That’s when he stopped writing novels for almost a decade. He came back in 1971 with The Burnt Orange Heresy and The Hombre from Sonora. He also wrote the screenplay for the 1974 film adaptation of Cockfighter starring Warren Oates. In 1981, he published Miami Blues, the first of the Hoke Moseley novels.

How to read Charles Willeford’s Books in Order?

Reading The Hoke Moseley Series in Order

Note: Miami Blues was adapted into a movie in 1990 starring Alec Baldwin with Fred Ward as Hoke Mosley.

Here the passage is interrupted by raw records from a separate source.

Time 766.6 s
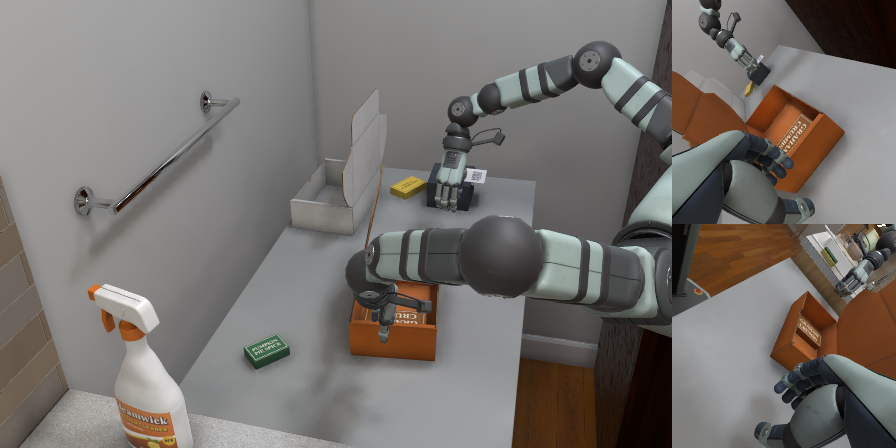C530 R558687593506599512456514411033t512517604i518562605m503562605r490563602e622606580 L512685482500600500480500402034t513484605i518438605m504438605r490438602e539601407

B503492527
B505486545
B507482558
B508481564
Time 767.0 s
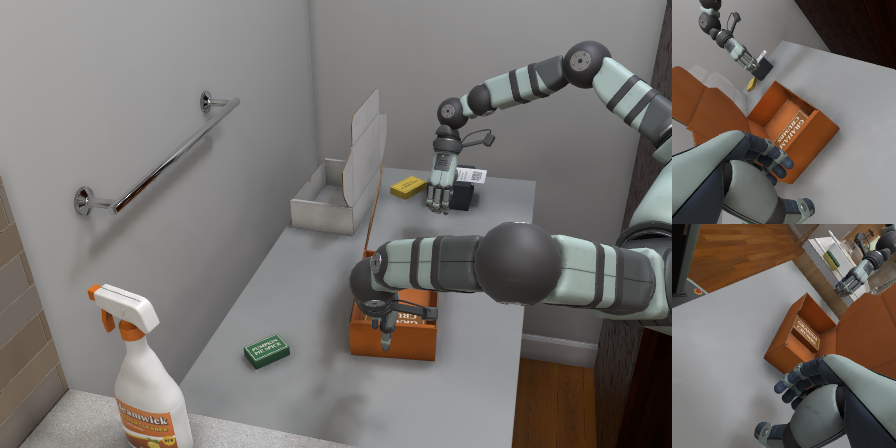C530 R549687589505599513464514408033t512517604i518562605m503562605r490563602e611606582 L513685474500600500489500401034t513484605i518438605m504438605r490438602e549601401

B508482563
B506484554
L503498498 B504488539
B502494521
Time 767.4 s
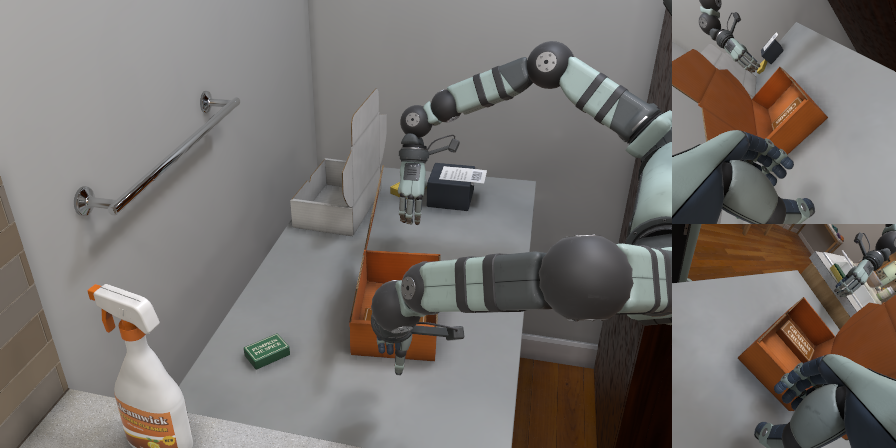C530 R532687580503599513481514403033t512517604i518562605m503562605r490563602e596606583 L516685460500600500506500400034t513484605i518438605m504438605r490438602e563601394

  1. Miami Blues (1984) – Ex-con Freddy ‘Junior’ Frenger lands in Miami with a pocketful of stolen credit cards and plans for a new life of crime, and disappears with a snatched suitcase, leaving the corpse of a Hare Krishna behind him. Homicide detective Hoke Moseley is soon on his case, chasing the immoral Junior and his hooker girlfriend through the Cuban ghettos, luxury hotels, and seedy suburban sprawl of Miami in an increasingly perilous game of hide and seek.
  2. New Hope for the Dead (1985) – In an expensive Miami neighborhood, Sergeant Hoke Mosely, Homicide Division, is called to investigate the lethal overdose of a young junkie. But what seems like a routine OD gives Moseley cause to doubt – particularly when he meets the dead kid’s stunning stepmother. And with his two teenage daughters dumped on him by his troublesome ex-wife, a new beat partner struggling with an unplanned pregnancy, and fifty cold cases to solve, it starts to feel like this little matter of a dead junkie and his beautiful stepmother might just be the answer to Hoke’s prayers . . .
  3. Sideswipe (1987) – Hoke Moseley has had enough. Tired of struggling against alimony payments, two teenage daughters, a very pregnant, very single partner, and a low-paying job as a Miami homicide detective, Hoke moves to Singer Island and vows never to step foot on the mainland again. But on the street, career criminal Troy Louden is hatching plans of his own with a gang including a disfigured hooker, a talentless artist, and a clueless retiree. But when his simple robbery results in ruthless and indiscriminate bloodshed, Hoke quickly remembers why he is a cop and hurls himself back into the world he meant to leave behind forever.
  4. The Way We Die Now (1988) – Sergeant Hoke Moseley is struggling: his division chief is making ominous plans for him, a man he sent to jail for murder has moved in across the street, and he’s stuck on one of his toughest cold cases yet. So the last thing he needs is to be sent undercover just as he’s beginning to make some headway with his work. South of Miami, he is taken as a migrant worker to a farm where rumors of murder and slavery are rife. With only a Filipino prostitute and his own wits to protect him, Hoke faces vicious rednecks and his own scheming boss in this funny, vibrant masterpiece of hard-boiled fiction, the final Hoke Moseley.

Other Charles Willeford’s Books

The following books are listed in publication order. Note: Some of Charles Willeford’s books are now really hard to find. Charles Willeford also published poetry, short stories, and nonfiction books, but those are not listed here.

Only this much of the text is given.